À cette question, déjà banale en soi, et de surcroît très galvaudée, de savoir, s'il ne devait y en avoir qu'un, quel disque on emporterait dans une chambre de torture, les réponses apportées restent souvent conventionnelles. Les uns abusent du second degré et trichent en citant une intégrale solo de Frank Black. Les autres évoquent d'un air plissé Le Pierrot lunaire de Schönberg chanté par Marianne Pousseur. Or, si l'on veut bien être sérieux un instant, l'on se doit d'admettre qu'il est impossible d'écouter Le Pierrot lunaire proprement tandis que l'on se fait, par exemple, cisailler la rotule avec une pince à métaux, et que jamais personne ne tiendrait le coup face à une intégrale Frank Black. Heureusement (malheureusement), il y a Gnaw. « Chaque fois que j'écoute This Face, j'ai envie d'éventrer Sharon Tate. », taquinait Charles Manson dans une interview récente pour le magazine GQ.

Il convient néanmoins de préciser que Gnaw n'est pas un groupe décoratif et ne fournit pas de musique d'ameublement pour les étudiants américains qui voudraient épicer de gore leur prochain Halloween. Gnaw est un groupe de musique expérimentale, radicale, entêtante, rude, décidée et tranchée. Gnaw commence là où Jean-Sébastien Bach écrit du dark métal. Précis, mathématique, implacable, savamment équilibré. Gnaw ajoute la science à l'horreur, la technique aux vagissements. Si l'idée est plus parlante, on indiquera que Gnaw joue le rôle que Sonic Youth a joué pour d'autres musiques : radicalisation, intensification, complication, brutalisation.

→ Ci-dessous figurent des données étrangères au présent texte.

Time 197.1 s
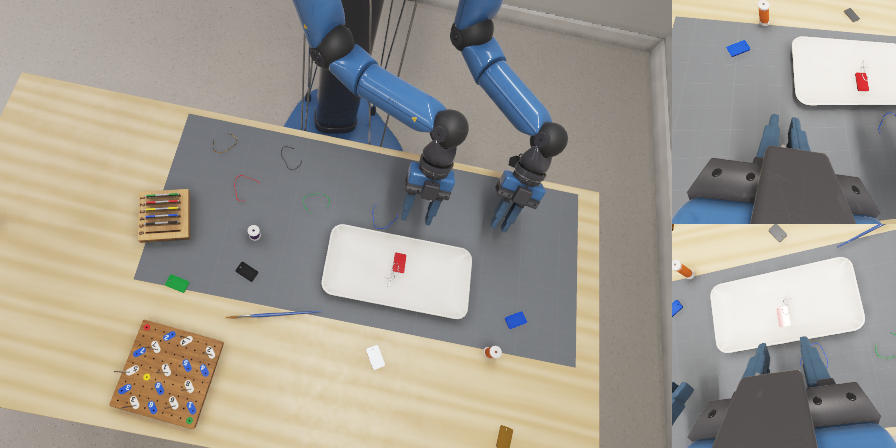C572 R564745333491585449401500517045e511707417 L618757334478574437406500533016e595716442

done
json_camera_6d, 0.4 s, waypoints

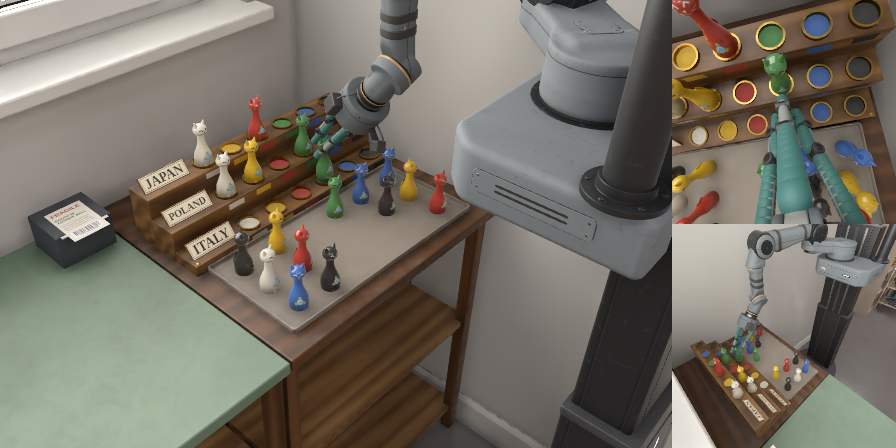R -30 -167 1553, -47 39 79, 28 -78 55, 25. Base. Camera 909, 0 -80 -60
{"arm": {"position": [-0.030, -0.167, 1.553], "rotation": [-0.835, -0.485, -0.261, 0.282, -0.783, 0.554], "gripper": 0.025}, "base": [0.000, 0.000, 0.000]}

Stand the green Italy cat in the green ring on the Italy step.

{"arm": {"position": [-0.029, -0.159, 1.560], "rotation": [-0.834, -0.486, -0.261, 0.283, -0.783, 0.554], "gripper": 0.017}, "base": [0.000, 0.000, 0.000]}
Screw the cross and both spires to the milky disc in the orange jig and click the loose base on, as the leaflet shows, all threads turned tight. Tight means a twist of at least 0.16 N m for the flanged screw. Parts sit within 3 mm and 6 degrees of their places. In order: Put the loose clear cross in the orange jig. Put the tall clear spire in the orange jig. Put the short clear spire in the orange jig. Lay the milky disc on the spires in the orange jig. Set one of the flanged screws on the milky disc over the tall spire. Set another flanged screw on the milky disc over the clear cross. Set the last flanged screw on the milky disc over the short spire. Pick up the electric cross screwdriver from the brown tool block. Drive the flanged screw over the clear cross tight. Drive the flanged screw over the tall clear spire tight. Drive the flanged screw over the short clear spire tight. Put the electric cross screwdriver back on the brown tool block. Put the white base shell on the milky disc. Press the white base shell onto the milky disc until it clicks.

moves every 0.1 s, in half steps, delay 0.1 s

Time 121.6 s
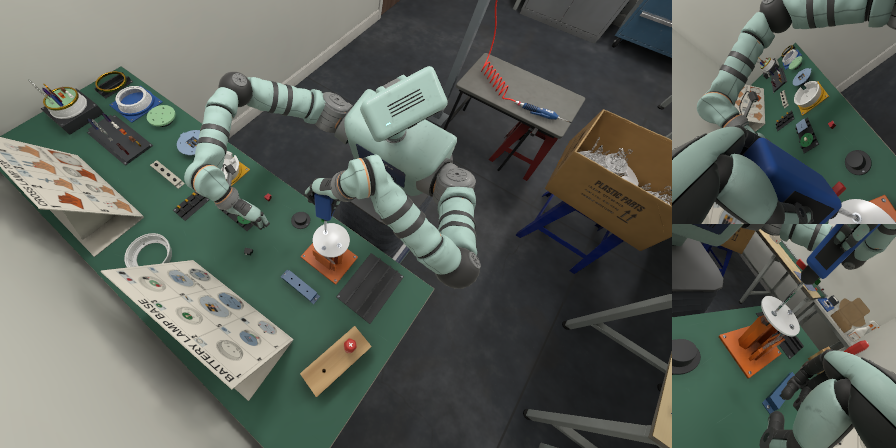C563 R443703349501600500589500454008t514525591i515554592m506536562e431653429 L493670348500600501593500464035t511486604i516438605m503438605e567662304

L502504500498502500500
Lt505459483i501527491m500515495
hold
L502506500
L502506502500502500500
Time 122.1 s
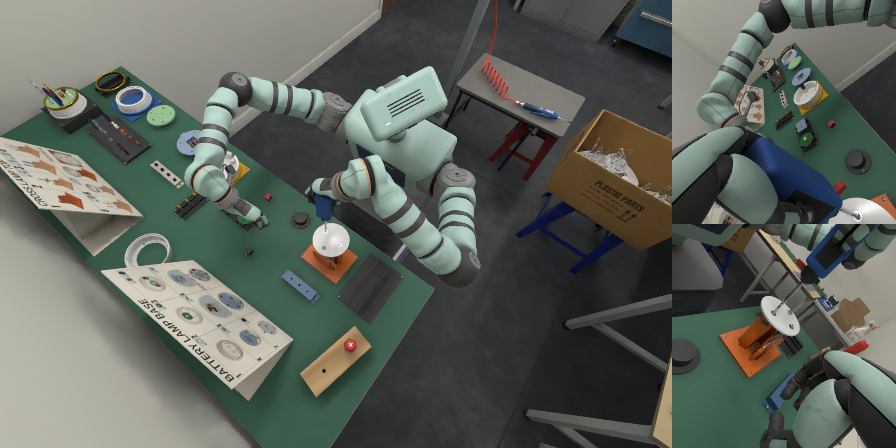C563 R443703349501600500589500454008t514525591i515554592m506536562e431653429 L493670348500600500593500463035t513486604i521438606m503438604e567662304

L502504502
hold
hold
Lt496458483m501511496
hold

À la crête du grouillement, mi guitare, mi arc-à-souder, un bouillonnement de sonorités électroniques irise ses couleurs fraîches. Lorsque la lourde vague du grouillement se retire, ne reste que ce bouillonnement, proche d'une rythmique à la Steve Reich, dans un décor de crypte (Haven vault, introductif de haut vol). L'électronique est un dispositif essentiel du son Gnaw, y introduisant peu de dissonances, mais un design sonore multi-couche d'une grande richesse, avec beaucoup de perturbations, de fusés, avant d'aboutir aux nappes de bruit blanc attendues. Ghosted est sur ce plan exemplaire : derrière la grappe sonore musculeuse, de discrets arpèges de guitare acoustique doublés de violon se noient atrocement, puis insensiblement le mixage inverse les masses, pour étouffer les hurlements et céder la place au modeste duet. Le délicat moment pour perceuse électrique qui consiste à vriller le tympan sans endommager irrémédiablement le cerveau sera ingénieusement accompagné par les hurlements de Feelers, tant c'est avec reconnaissance que l'on y deviendra sourd. La voix de Alan Dubin (ex Khanate) gratte les murs, accroche ses ongles, est aspirée, brouillée vers des graves de cul de basse-fosse ; elle assure à elle seule une bonne part de la masse sonore. Gnaw oscille entre des approches dark métal industriel expérimental, avec pulsion de batterie, fracas de cymbales, mélopées zombies passées par un filtre monté sur un hachoir à viande (Vacant), et des prises plus near death experience qui, privées des frappes lourdes, restent étrangement flottantes (Haven vault), coincées dans un fauteuil de paralytique devant la scie sauteuse diront les esprits chafouins.

Certes, Gnaw n'est pas confortable à écouter. Mais est-ce pour le confort que l'on brise un nez avec des tenailles, que l'on tranche un orteil au sécateur, que l'on enfonce une lame de cutter sous les ongles ? Non ? Hé bien, voilà, c'est qu'on cherche autre chose. Et avec Gnaw, on a incontestablement trouvé une solution pour passer le mur des apparences, la première impression massive écrasante, et accéder à un niveau de conscience du surréel, passage qui ravira les amateurs de l'extrême et les mélomanes ouverts d'esprit.